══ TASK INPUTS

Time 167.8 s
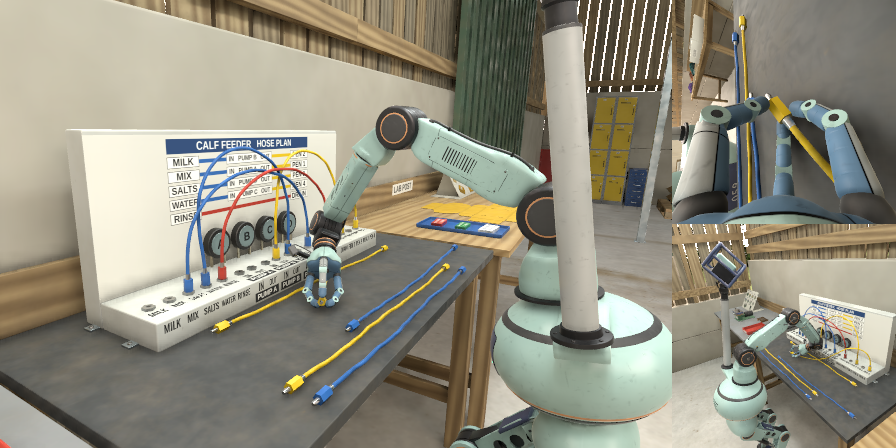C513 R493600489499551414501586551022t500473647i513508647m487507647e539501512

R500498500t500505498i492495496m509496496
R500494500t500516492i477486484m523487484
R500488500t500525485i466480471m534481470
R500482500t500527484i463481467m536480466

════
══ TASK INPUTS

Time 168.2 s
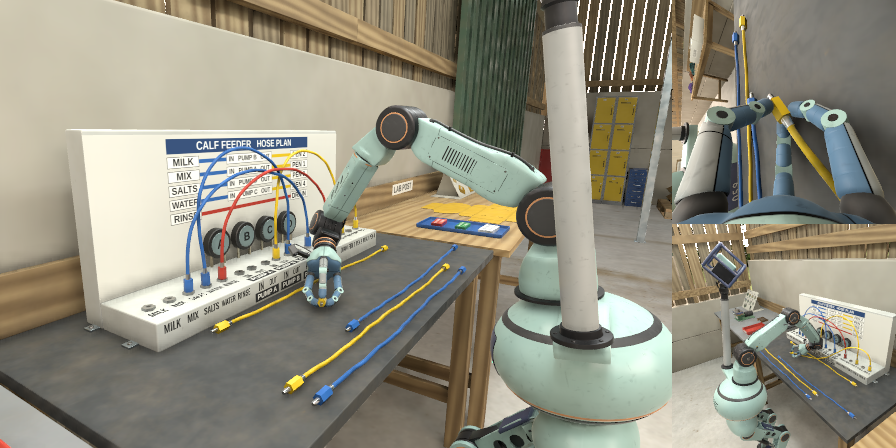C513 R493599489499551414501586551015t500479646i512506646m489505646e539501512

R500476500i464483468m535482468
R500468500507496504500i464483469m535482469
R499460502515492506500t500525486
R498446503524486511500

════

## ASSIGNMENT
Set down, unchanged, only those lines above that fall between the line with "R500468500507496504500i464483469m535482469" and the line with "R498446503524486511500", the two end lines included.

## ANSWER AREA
R500468500507496504500i464483469m535482469
R499460502515492506500t500525486
R498446503524486511500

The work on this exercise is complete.